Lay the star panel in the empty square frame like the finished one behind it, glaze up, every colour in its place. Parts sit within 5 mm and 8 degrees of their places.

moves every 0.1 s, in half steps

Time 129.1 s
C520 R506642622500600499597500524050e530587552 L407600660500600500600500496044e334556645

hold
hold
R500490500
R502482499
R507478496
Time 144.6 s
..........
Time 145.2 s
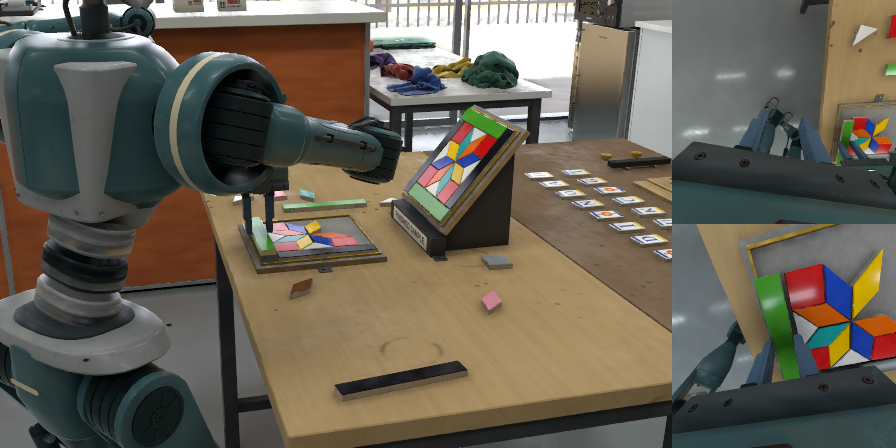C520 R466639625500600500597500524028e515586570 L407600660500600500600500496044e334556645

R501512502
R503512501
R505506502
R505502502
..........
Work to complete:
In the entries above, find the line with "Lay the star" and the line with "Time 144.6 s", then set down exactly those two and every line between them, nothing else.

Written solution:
Lay the star panel in the empty square frame like the finished one behind it, glaze up, every colour in its place. Parts sit within 5 mm and 8 degrees of their places.

moves every 0.1 s, in half steps

Time 129.1 s
C520 R506642622500600499597500524050e530587552 L407600660500600500600500496044e334556645

hold
hold
R500490500
R502482499
R507478496
Time 144.6 s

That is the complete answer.